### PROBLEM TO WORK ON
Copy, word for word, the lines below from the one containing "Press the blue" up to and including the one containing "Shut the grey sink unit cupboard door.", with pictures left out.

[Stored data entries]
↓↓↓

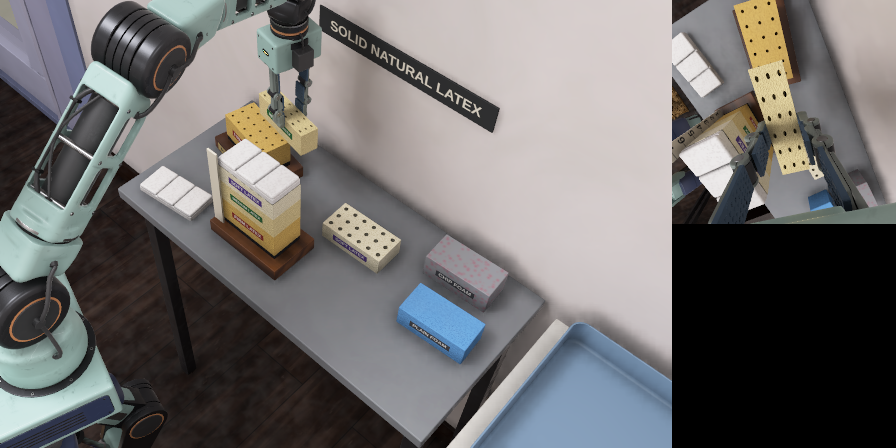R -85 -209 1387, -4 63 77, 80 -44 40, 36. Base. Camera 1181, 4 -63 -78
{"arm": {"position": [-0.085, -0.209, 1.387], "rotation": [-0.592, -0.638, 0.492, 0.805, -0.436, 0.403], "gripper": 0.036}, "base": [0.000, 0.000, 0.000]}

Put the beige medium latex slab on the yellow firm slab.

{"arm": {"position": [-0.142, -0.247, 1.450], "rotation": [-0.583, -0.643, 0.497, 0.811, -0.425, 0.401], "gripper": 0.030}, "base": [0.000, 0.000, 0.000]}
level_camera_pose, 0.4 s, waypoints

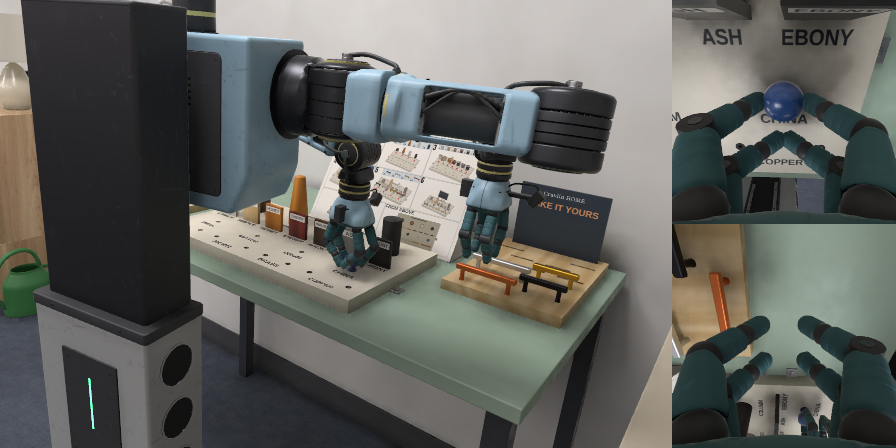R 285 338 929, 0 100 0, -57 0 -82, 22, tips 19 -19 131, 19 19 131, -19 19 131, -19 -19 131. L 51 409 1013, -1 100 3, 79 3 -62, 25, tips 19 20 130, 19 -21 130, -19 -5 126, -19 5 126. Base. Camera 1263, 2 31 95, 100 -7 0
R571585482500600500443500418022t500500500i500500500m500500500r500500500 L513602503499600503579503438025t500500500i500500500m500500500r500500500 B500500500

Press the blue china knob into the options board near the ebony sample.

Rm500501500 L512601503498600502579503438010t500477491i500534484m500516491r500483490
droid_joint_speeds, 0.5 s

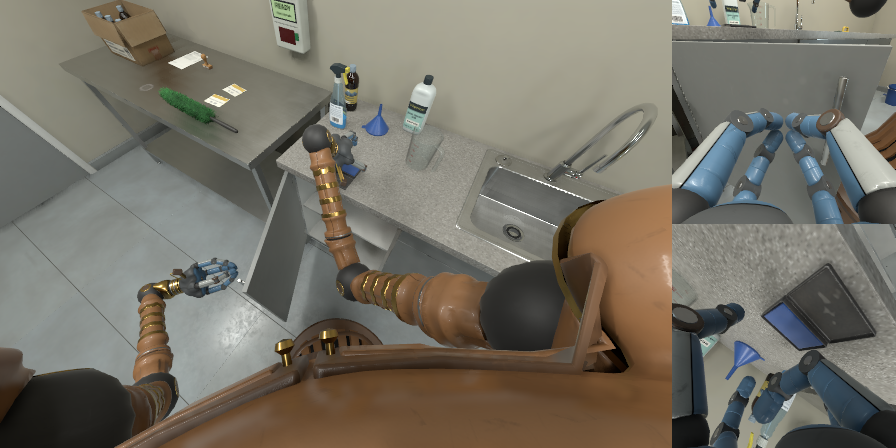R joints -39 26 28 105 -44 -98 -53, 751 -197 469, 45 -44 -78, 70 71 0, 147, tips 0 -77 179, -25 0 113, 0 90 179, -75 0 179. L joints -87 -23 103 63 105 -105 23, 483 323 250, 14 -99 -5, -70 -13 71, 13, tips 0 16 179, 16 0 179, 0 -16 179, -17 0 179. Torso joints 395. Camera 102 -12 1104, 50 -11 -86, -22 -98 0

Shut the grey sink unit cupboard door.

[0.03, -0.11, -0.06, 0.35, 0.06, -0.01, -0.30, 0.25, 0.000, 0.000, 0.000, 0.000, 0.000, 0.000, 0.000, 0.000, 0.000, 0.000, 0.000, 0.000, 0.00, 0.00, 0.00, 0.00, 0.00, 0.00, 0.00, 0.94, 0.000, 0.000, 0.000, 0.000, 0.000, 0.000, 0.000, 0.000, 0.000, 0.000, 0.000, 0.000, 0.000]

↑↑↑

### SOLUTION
Press the blue china knob into the options board near the ebony sample.

Rm500501500 L512601503498600502579503438010t500477491i500534484m500516491r500483490
droid_joint_speeds, 0.5 s

R joints -39 26 28 105 -44 -98 -53, 751 -197 469, 45 -44 -78, 70 71 0, 147, tips 0 -77 179, -25 0 113, 0 90 179, -75 0 179. L joints -87 -23 103 63 105 -105 23, 483 323 250, 14 -99 -5, -70 -13 71, 13, tips 0 16 179, 16 0 179, 0 -16 179, -17 0 179. Torso joints 395. Camera 102 -12 1104, 50 -11 -86, -22 -98 0

Shut the grey sink unit cupboard door.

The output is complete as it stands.